Deja Vu All Over Again

With North Korea unwilling to return to the six-party talks, the U.S. has embarked on a policy of confrontation and saber rattling, terminating military cooperation on servicemen’s remains with the DPKR, “decapitating” the international initiative to provide North Korea with a peaceful nuke power station by removing its director, Charles Kartman, and, as reported in today’s New York Times, dispatching 15 Stealth fighters to South Korea to show Kim Jung-il:

that even though the American military is tied up in Iraq, it can reach his capital, Pyongyang, and the nuclear facilities north of it.

As the LA Times reported on May 28,

A former State Department official, who did not want to be quoted by name, said the suspension of the remains recovery program and Kartman's termination indicated a concerted effort by the administration to tighten the screws on Pyongyang."They are putting all the pieces in place to shut everything down around North Korea," he said.

The current confrontational policy against North Korea eerily recapitulates our campaign against Iraq in 2003.

Once again, the United States has labored mightily to delegitimize an unsavory regime as a pariah state and use incendiary claims about weapons of mass destruction to declare the existence of a pressing global security crisis. However, we have been unable to forge a genuine consensus concerning the nature or severity of the threat, or the proper measures to counter it. Instead of a global coalition, the Bush administration can claim the enthusiastic support of one regional ally—Japan—and the overt resistance and silent opposition of virtually all the major powers, including the dominant presence in Asia--China.

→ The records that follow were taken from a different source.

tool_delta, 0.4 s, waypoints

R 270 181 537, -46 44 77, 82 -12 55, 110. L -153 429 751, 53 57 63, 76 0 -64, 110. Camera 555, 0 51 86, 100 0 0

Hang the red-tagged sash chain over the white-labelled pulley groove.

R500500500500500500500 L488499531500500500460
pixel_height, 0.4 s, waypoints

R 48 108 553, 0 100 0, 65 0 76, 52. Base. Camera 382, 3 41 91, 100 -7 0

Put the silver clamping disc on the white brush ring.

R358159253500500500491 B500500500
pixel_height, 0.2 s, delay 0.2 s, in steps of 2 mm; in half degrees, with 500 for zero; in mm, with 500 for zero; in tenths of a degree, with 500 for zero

The only difference: this time we are admitting up front we’re not sure the policy will work.

From the New York Times:

But in the absence of(six-party) talks, much of the discussion inside the administration now is about instituting strong punitive measures, including interceptions of any shipments of suspected illicit goods. On Saturday, however, one official said that such an effort "just won't work if we can't get the Chinese to go along."

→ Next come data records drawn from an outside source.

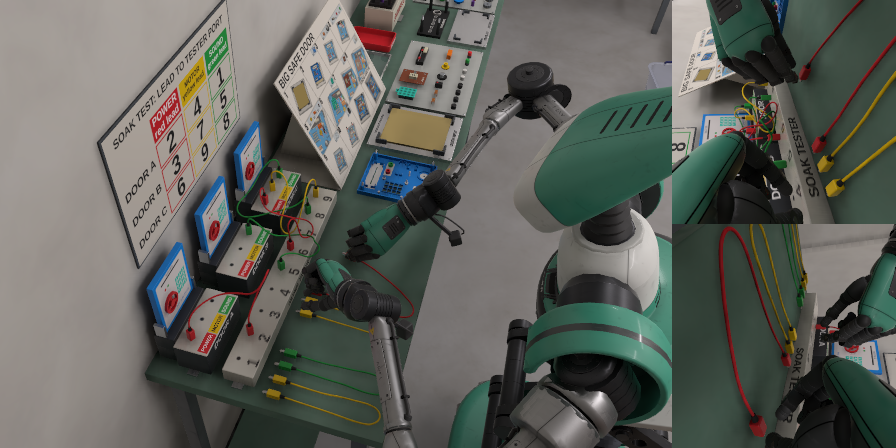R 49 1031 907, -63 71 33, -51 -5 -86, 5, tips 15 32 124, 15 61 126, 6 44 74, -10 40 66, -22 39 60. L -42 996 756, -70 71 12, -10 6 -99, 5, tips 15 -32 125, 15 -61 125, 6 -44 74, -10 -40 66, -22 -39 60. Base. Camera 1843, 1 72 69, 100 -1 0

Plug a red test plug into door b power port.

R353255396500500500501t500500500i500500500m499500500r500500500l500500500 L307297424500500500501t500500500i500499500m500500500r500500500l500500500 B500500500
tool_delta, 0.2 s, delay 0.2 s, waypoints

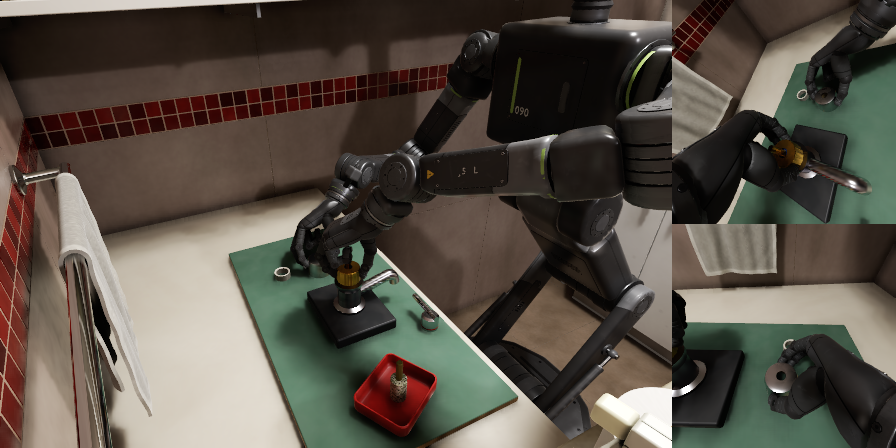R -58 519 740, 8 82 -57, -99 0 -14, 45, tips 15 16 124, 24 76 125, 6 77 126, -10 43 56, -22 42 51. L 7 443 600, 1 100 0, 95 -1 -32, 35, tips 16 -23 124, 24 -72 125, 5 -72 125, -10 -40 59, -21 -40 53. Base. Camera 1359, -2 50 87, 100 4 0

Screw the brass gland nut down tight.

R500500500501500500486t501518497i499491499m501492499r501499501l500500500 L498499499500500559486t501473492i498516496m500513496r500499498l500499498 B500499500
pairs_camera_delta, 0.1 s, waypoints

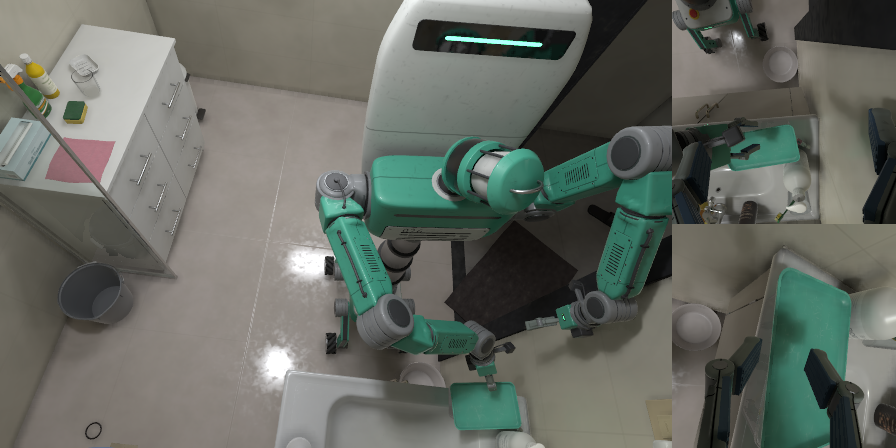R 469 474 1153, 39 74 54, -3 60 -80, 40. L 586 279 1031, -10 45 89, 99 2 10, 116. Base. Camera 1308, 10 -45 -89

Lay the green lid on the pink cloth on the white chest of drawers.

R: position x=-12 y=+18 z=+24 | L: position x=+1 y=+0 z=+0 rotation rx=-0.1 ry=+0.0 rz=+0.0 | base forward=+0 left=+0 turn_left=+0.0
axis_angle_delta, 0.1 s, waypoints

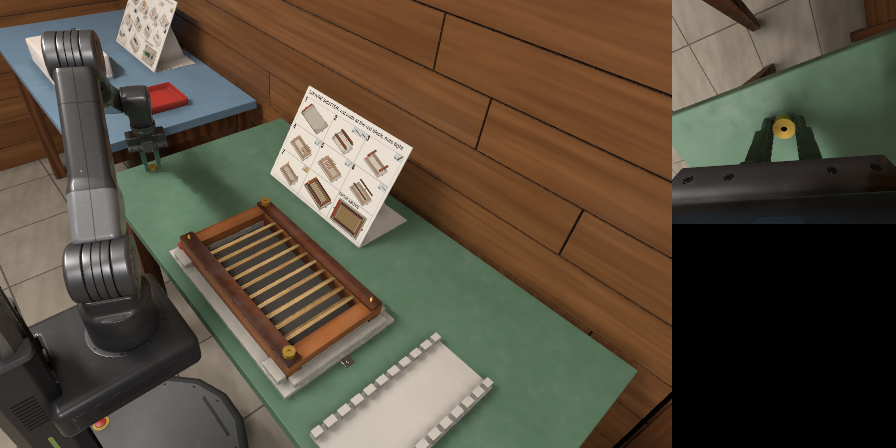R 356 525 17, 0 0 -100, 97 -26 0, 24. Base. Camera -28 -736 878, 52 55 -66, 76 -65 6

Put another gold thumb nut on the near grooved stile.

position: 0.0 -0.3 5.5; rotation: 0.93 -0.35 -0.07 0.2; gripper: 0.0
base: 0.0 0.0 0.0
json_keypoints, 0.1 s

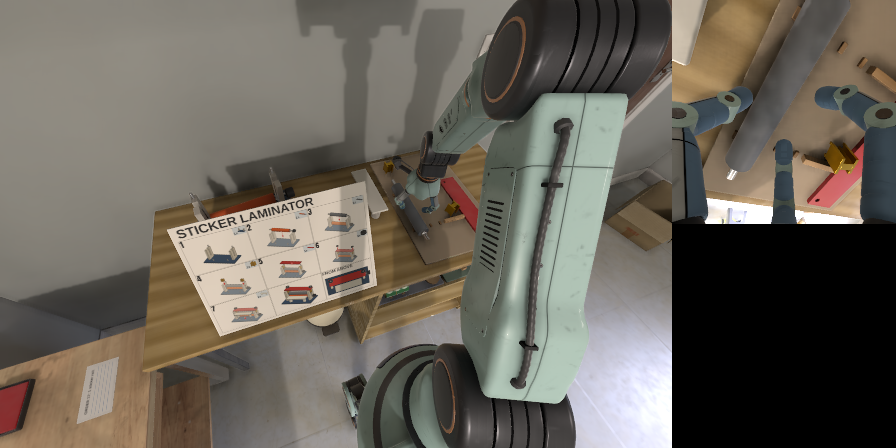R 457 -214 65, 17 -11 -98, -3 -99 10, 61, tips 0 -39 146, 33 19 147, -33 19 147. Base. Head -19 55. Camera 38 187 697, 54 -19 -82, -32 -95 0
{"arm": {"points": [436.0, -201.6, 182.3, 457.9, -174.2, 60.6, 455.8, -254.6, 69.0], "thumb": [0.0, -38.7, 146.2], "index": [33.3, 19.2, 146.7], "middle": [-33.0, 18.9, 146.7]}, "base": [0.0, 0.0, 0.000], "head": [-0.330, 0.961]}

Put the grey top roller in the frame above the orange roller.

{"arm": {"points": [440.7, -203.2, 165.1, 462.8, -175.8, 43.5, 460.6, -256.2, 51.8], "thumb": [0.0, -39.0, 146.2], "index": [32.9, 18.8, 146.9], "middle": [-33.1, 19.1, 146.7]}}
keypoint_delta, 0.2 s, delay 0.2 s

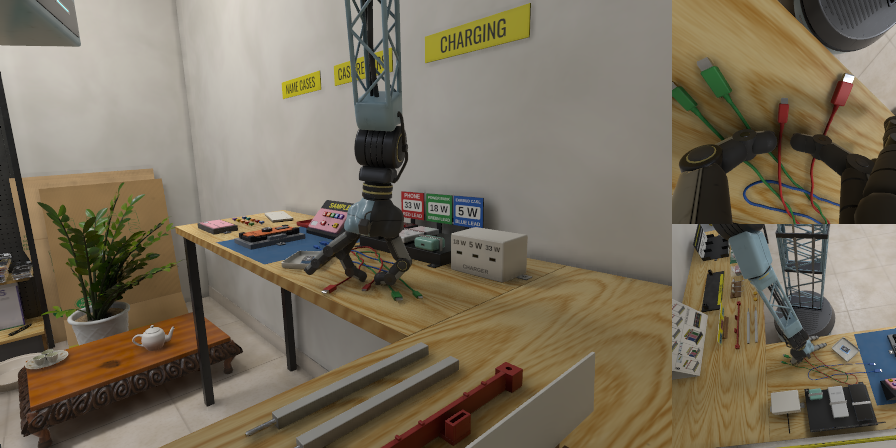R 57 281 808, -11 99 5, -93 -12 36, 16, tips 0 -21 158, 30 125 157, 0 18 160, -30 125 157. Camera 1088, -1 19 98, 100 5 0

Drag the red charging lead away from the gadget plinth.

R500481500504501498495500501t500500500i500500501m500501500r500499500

Even as the administration accepts a more pessimistic view of China's willingness to help, almost every option under discussion similarly relies on China.

As I argued in my May 26 post, the Bush administration has knowingly or unwittingly foreclosed its foreign policy options with its freedom crusade rhetoric.

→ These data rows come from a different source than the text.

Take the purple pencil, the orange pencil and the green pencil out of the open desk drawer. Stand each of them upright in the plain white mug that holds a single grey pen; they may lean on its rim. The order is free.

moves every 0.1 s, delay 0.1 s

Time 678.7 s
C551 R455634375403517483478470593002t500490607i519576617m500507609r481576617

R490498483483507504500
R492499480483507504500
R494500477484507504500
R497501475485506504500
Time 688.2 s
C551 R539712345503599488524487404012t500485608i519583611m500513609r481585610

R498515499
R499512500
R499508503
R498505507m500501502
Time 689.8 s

The U.S. simply doesn’t have the credibility anymore to represent itself as an honest broker in the world of diplomacy, sovereignty, and negotiation.

All that’s left is the unilateral, unrestrained superpower “master of war” strategy that the Bush administration feels so comfortable with. But, without the capability to attract or compel Chinese support on North Korea, we are nowhere near being “master of events”.

So we are pursuing a foreign policy option that we understand ahead of time is probably futile.

Perhaps the Bush administration hopes that a hard line will produce some fruitful chaos, a “Perfect Storm” provoking some combination of crisis in North Korea and recalculation in China that will prove beneficial to U.S. interests.

But hope, as they say, is not a plan, and it is disturbing to see the United States resorting to a policy that can be best described as regional reckless endangerment without the mainstream press understanding the issues or the U.S. public having the slightest idea of what’s going on.

An effective resolution of our North Korean dilemma would probably require the repudiation of the Bush unilateral pre-emption doctrine and its authors. Failing that, we can only hope that when, we repeat the absurdities of Bush foreign policy this year, it is as farce, instead of tragedy.